Jeremy told me he was thinking of the way the nine-year-old had touched her brother’s arm when he said that he liked pancakes and French toast.

“ ‘He pours the syrup on!’ Why do I remember that?”

I told him I was thinking of that too. “Maybe it was reassuring for us to be told that he enjoyed his food, that he had any appetite at all.”

“Pour it on!” said Jeremy.

CHAPTER 11
No Easy Victories (Jeremy, Part Two)

The college Jeremy had chosen was intimate and small, and this made it possible again for him to capture the attention of instructors. It was traditional in its course of studies and had not genuflected to the growing pressure to provide careerist training at the cost of arts and letters, which, of course, appealed to him tremendously, although it would present some difficulties for him when his studies were complete. For now, at least, it seemed that he had made a good decision.

The first semesters were given over largely to the kinds of courses that are introductory in nature (“General Education” was the defining term). For the one elective he was allowed to take, he chose a course on cinema and theater in the modern era.

For several weeks this was all he talked about when he called me on the phone. “Jean-Luc Godard, François Truffaut.… Also, Ingmar Bergman, who did The Seventh
Seal. He was Scandinavian.… This week, we were looking at René Clément, who made a film called Plein Soleil—‘Purple Noon’ in English. We also saw a German film about an angel who comes down into our world, unseen at first by anyone but children, but then, of course, he falls in love, so he decides upon an action of renunciation.”

“What does he renounce?”

“The wings of angels,” he replied.

“There’s a connection here to Brecht, my teacher says. In other words, this kind of work does not oblige us to suspend our disbelief. The film is just a film. The play is just a play. That’s all it is. You don’t need to believe it.”

On another night, sometime in October: “There’s a musician named Carl Orff who put on performances in the Nazi era. He was a collaborator, I am sad to say, but he interests me enormously. He worked with classical and medieval themes. He’d find these poems by Latin writers and he’d turn them into musical theatricals.

“Carmina Burana—that’s the title for a series of these pieces. Wait a minute.” He put the phone next to his CD player and played the section starting “O Fortuna,” then read the lyrics to me. “ ‘O fortune, like the moon, you are always changeable, ever waxing, ever waning.…’ I don’t think you’d ever want to say that to a girl. It might hurt her feelings.

“The person who got me into this happens to be a student here. She’s from Staten Island. I heard her play this and I loved it and went out to buy it. It sounds much better if you play it really loud but I’d be in trouble if I did that at this hour.”

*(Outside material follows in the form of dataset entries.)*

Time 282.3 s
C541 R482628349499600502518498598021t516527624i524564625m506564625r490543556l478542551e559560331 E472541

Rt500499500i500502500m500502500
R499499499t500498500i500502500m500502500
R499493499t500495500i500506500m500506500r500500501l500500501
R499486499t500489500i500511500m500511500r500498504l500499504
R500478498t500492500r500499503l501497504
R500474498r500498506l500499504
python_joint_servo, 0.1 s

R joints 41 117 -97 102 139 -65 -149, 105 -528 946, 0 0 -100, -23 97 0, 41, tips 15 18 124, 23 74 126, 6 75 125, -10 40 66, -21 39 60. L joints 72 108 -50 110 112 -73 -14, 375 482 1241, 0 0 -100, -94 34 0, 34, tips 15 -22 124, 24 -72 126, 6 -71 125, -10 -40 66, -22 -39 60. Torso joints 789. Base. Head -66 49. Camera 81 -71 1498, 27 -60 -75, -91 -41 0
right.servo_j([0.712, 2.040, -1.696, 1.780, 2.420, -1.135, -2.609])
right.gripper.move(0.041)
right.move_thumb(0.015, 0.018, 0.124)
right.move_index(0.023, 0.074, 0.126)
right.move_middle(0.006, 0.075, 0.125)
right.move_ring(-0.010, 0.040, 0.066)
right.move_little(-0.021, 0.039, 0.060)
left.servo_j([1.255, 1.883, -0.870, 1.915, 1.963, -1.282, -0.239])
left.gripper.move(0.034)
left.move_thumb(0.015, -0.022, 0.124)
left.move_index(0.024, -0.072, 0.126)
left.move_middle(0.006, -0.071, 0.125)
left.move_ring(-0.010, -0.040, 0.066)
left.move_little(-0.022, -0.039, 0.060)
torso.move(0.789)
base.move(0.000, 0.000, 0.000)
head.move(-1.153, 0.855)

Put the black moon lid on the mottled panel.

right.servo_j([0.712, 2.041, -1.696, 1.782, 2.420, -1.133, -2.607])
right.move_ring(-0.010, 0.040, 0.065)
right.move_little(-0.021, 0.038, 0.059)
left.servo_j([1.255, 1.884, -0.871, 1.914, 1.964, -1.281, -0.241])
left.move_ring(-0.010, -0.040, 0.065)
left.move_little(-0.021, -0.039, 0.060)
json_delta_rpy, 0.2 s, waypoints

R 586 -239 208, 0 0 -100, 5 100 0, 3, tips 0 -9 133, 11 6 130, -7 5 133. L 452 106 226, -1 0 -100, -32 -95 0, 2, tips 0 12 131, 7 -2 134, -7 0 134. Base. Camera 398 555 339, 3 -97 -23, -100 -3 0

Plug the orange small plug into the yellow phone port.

In December, he reported he was working on a paper. “It’s supposed to be on something very personal. So I decided I would do it on the school I went to in the Bronx. You know, where they put me into isolation?”

I told him I had not forgotten and I said that I would like to read the paper once it was complete. He sent it to me when he passed it in before the holidays.

“At this school I went to,” he began, “I felt like a loner, marching, as a certain writer put it, to the piping of a different drummer. There were a group of other students like me who presented a real problem for the faculty, so they developed an unusual approach to annihilate this problem.

“It was five minutes before the end of yet another school day when the principal announced that changes would be made on the Monday that was coming. She avowed, ‘Many students will not be admitted to their classrooms. They will be removed and put into a separate room. We should not feel sorry for these students. They are the deviants who do not care about you or about themselves.’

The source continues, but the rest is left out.